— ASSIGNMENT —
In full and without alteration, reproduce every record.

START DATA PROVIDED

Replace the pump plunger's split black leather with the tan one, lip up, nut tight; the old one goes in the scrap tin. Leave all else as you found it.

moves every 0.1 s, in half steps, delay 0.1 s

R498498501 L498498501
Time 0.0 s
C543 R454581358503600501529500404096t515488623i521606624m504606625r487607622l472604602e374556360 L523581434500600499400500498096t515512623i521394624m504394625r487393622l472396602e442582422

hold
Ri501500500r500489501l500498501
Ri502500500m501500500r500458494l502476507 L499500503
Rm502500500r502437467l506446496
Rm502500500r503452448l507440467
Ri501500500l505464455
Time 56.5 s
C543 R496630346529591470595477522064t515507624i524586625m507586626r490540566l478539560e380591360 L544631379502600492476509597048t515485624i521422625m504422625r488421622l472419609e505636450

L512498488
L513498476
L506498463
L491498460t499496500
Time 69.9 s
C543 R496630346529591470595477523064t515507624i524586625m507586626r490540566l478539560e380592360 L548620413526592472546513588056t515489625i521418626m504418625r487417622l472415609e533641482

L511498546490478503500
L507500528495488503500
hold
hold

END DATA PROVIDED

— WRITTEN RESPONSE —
Replace the pump plunger's split black leather with the tan one, lip up, nut tight; the old one goes in the scrap tin. Leave all else as you found it.

moves every 0.1 s, in half steps, delay 0.1 s

R498498501 L498498501
Time 0.0 s
C543 R454581358503600501529500404096t515488623i521606624m504606625r487607622l472604602e374556360 L523581434500600499400500498096t515512623i521394624m504394625r487393622l472396602e442582422

hold
Ri501500500r500489501l500498501
Ri502500500m501500500r500458494l502476507 L499500503
Rm502500500r502437467l506446496
Rm502500500r503452448l507440467
Ri501500500l505464455
Time 56.5 s
C543 R496630346529591470595477522064t515507624i524586625m507586626r490540566l478539560e380591360 L544631379502600492476509597048t515485624i521422625m504422625r488421622l472419609e505636450

L512498488
L513498476
L506498463
L491498460t499496500
Time 69.9 s
C543 R496630346529591470595477523064t515507624i524586625m507586626r490540566l478539560e380592360 L548620413526592472546513588056t515489625i521418626m504418625r487417622l472415609e533641482

L511498546490478503500
L507500528495488503500
hold
hold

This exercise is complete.